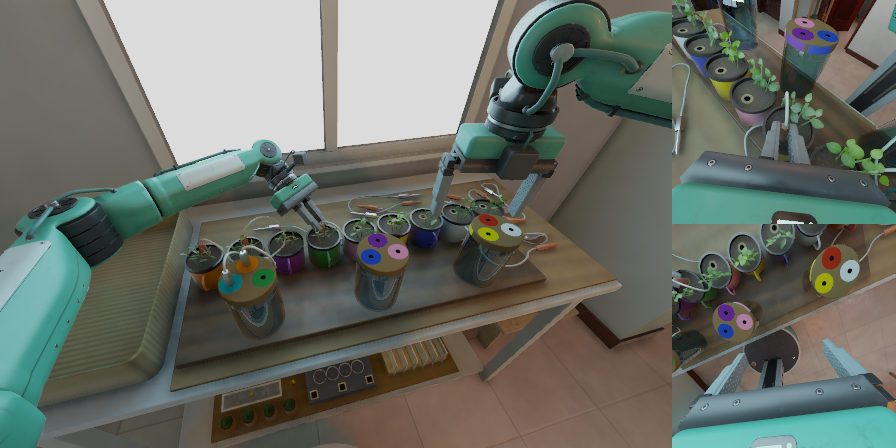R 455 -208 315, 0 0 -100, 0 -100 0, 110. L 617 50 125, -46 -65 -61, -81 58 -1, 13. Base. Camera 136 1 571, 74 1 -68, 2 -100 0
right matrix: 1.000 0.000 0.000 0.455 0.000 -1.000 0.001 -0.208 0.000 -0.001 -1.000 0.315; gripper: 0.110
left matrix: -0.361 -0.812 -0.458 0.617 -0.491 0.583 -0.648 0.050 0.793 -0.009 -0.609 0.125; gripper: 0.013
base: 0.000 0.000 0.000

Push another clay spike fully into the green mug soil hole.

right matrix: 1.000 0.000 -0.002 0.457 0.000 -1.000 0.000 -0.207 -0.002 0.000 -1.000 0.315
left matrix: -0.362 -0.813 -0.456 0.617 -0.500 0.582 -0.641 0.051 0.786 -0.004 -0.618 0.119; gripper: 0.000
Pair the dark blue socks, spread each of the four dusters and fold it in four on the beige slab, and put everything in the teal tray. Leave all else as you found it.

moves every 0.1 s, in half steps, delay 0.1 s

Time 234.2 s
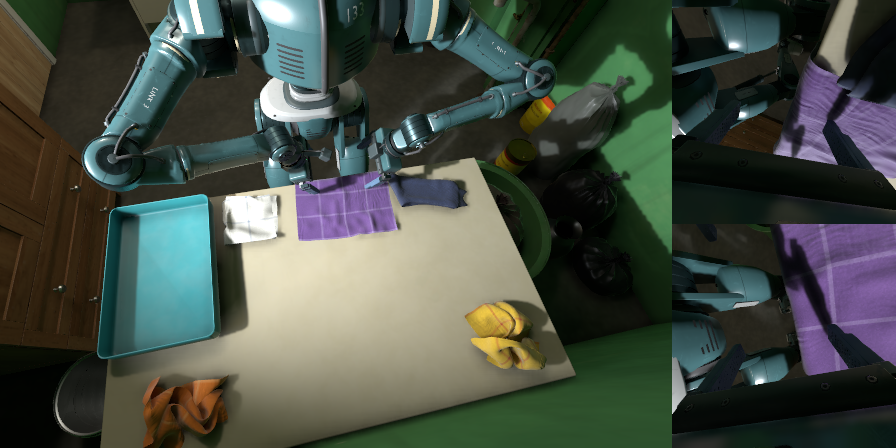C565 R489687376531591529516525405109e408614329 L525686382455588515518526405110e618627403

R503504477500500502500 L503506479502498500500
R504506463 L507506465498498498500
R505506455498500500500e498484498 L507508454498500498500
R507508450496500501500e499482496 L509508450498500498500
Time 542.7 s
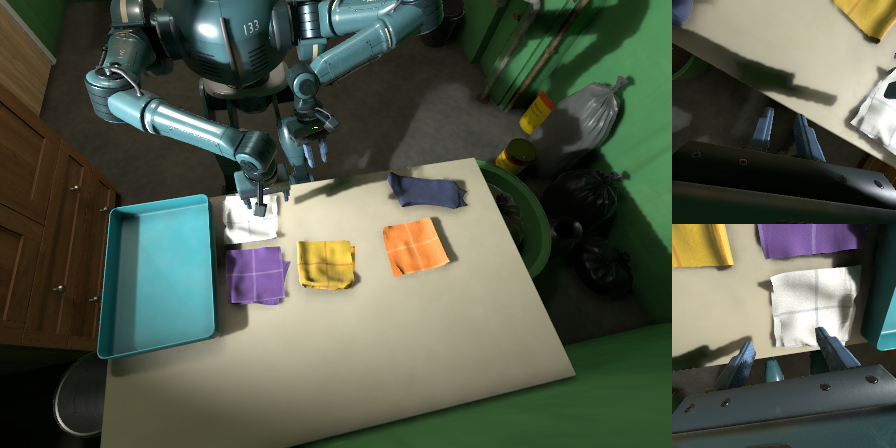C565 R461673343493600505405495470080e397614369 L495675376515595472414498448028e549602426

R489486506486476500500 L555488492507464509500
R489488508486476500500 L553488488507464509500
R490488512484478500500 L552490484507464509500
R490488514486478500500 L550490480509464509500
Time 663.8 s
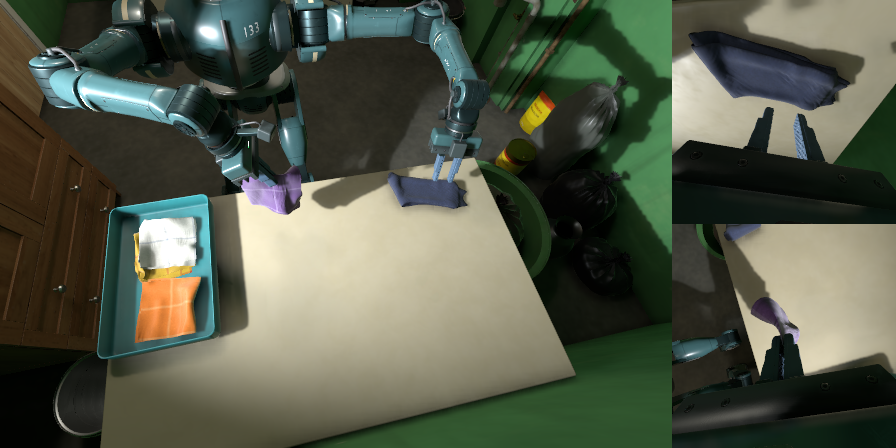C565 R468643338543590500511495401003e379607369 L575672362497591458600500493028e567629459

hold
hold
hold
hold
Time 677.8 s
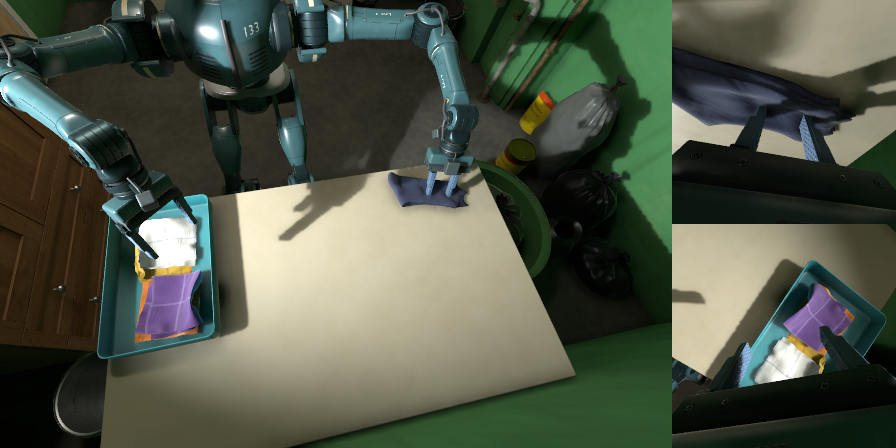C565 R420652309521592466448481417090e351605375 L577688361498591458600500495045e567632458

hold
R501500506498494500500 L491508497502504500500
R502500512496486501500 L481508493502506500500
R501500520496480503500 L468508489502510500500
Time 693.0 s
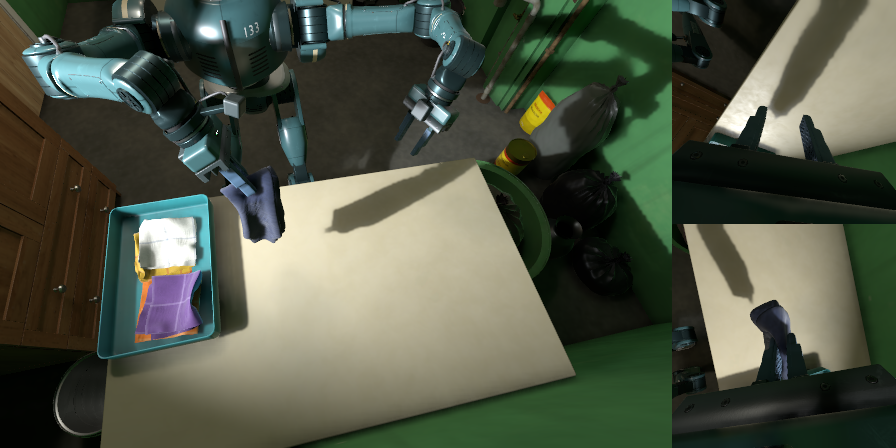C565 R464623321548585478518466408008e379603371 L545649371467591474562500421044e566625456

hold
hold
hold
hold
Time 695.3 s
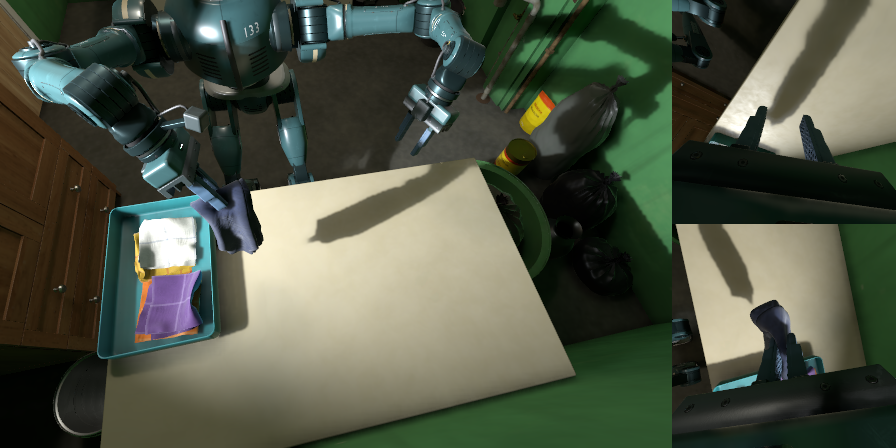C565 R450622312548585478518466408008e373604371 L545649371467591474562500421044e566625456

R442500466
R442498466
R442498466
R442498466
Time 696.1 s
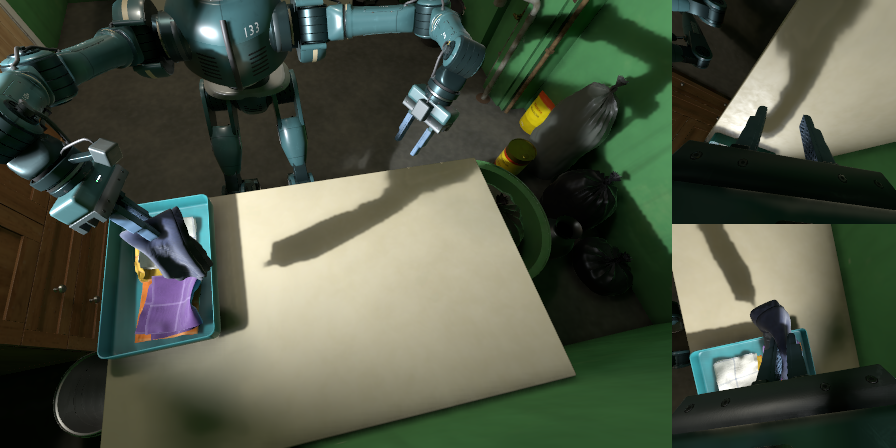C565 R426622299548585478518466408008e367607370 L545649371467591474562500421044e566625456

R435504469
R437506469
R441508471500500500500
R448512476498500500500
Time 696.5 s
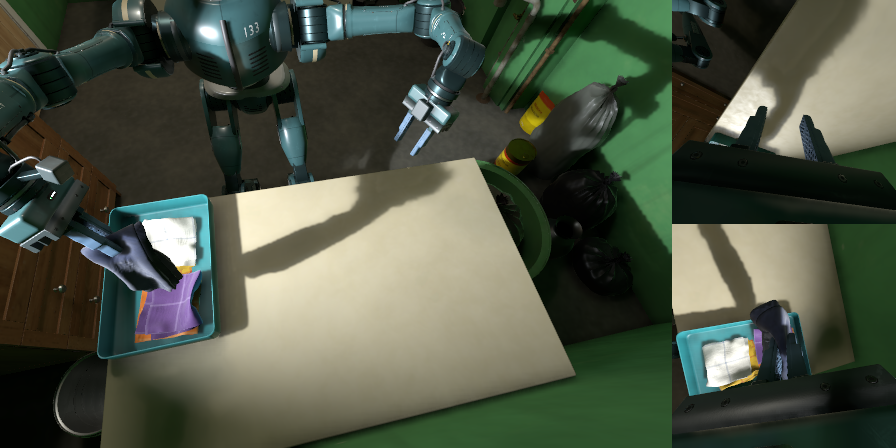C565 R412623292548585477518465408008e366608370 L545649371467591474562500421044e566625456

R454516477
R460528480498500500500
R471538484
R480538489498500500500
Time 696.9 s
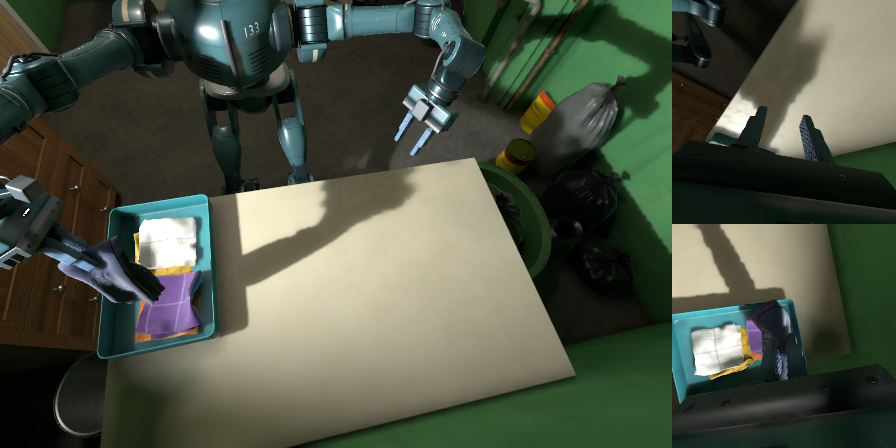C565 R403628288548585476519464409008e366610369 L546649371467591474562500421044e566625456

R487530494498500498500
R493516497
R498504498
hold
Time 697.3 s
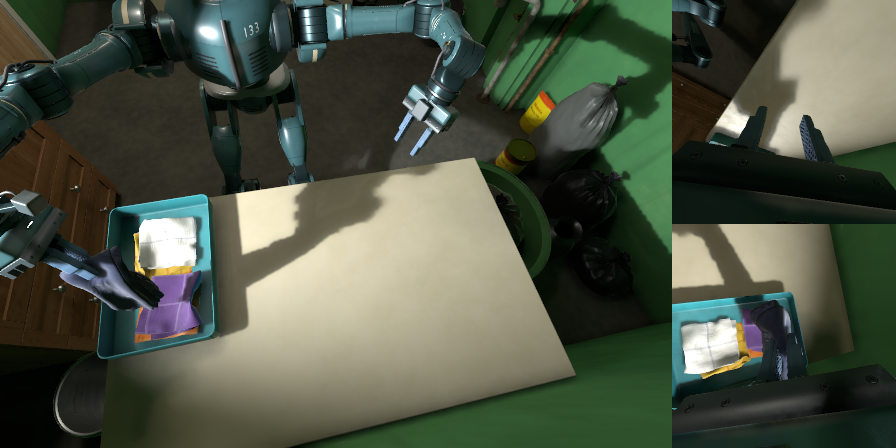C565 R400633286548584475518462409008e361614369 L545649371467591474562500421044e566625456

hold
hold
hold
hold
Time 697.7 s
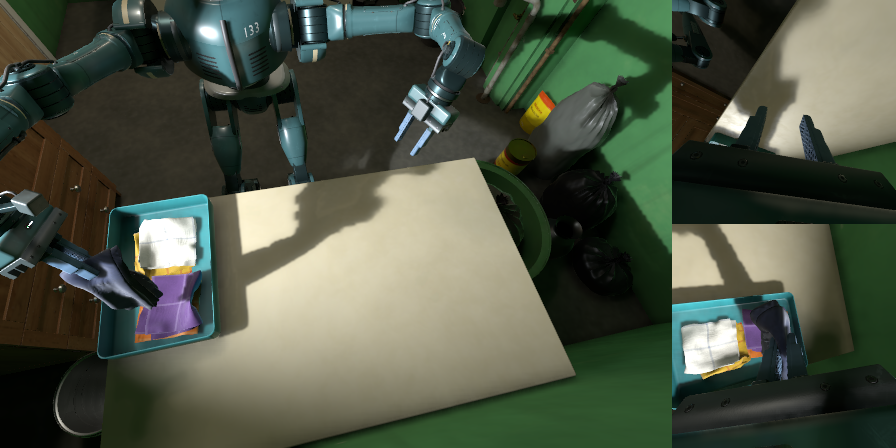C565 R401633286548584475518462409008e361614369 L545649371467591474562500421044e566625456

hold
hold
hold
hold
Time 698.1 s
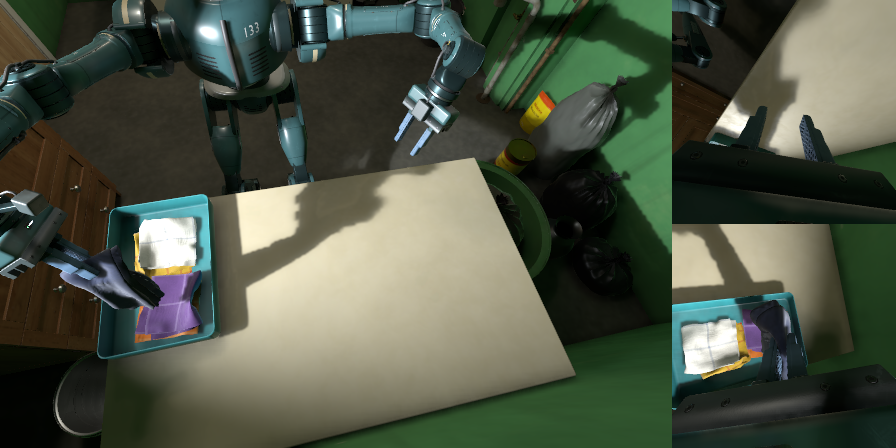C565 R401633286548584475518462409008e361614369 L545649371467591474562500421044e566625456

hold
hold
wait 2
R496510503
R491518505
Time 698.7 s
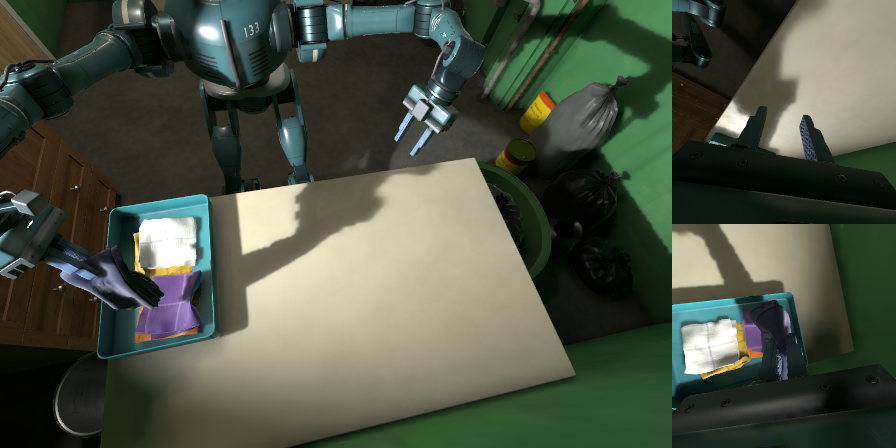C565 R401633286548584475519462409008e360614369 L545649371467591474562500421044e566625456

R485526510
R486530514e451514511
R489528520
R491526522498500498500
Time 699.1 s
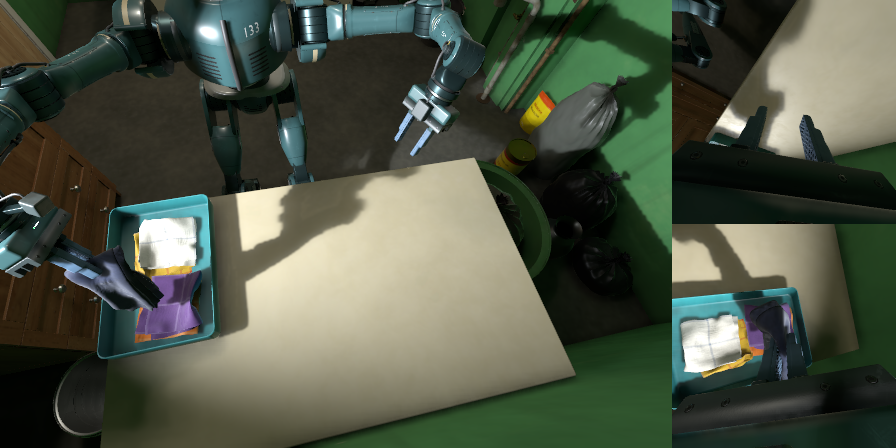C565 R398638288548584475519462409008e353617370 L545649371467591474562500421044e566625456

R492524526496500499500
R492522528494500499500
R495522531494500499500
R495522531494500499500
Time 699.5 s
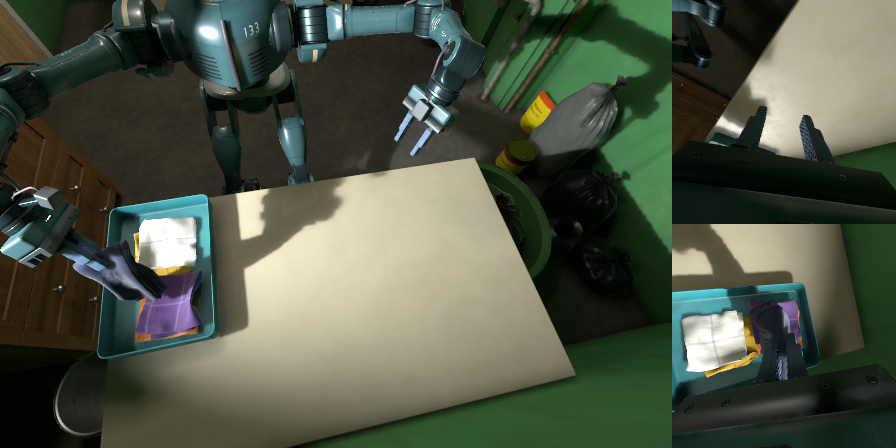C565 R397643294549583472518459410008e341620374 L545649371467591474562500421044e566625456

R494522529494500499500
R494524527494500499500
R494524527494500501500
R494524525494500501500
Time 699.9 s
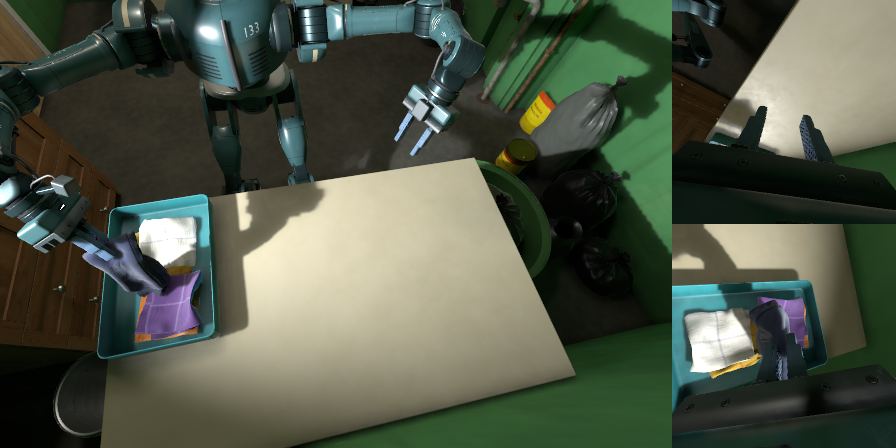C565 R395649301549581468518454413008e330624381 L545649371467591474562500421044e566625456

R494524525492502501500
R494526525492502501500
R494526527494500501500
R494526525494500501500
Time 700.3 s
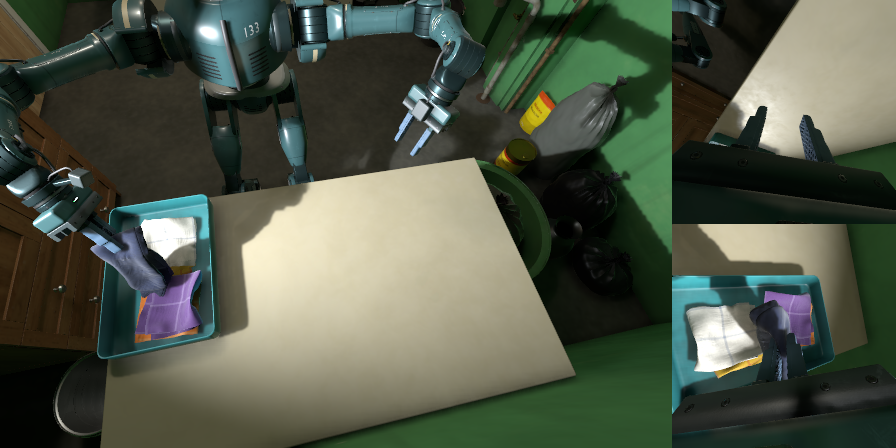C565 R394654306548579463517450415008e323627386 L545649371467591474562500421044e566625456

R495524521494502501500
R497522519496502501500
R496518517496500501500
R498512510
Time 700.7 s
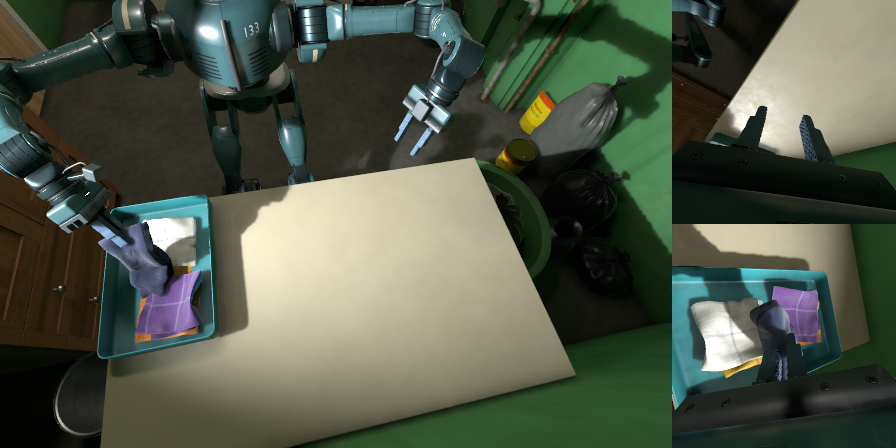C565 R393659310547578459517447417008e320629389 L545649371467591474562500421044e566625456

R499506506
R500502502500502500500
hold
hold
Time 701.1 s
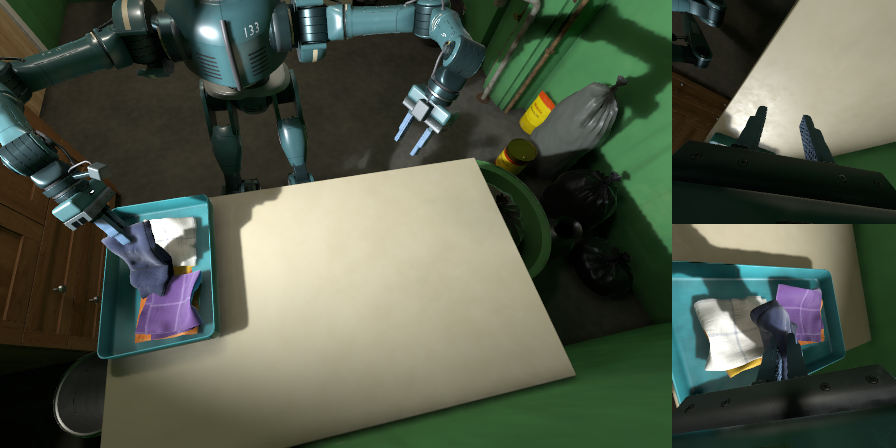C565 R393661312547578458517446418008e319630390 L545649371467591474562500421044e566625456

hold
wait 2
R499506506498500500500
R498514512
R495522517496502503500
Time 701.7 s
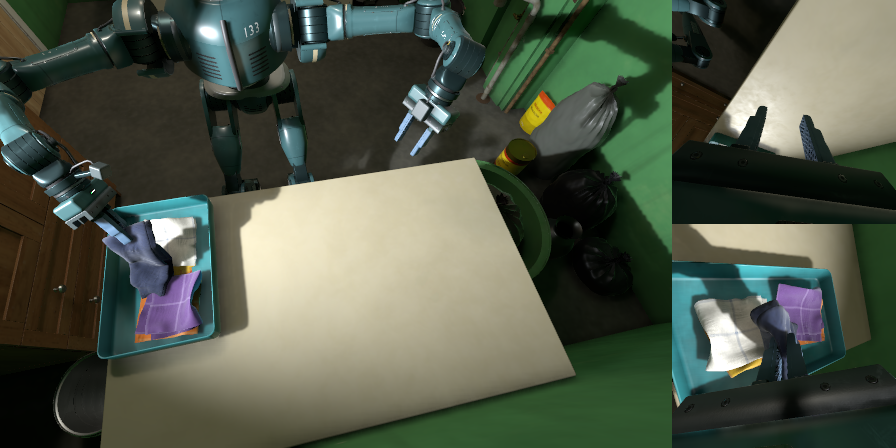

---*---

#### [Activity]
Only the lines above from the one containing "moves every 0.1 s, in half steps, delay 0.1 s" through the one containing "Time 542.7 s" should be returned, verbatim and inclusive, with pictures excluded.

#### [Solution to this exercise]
moves every 0.1 s, in half steps, delay 0.1 s

Time 234.2 s
C565 R489687376531591529516525405109e408614329 L525686382455588515518526405110e618627403

R503504477500500502500 L503506479502498500500
R504506463 L507506465498498498500
R505506455498500500500e498484498 L507508454498500498500
R507508450496500501500e499482496 L509508450498500498500
Time 542.7 s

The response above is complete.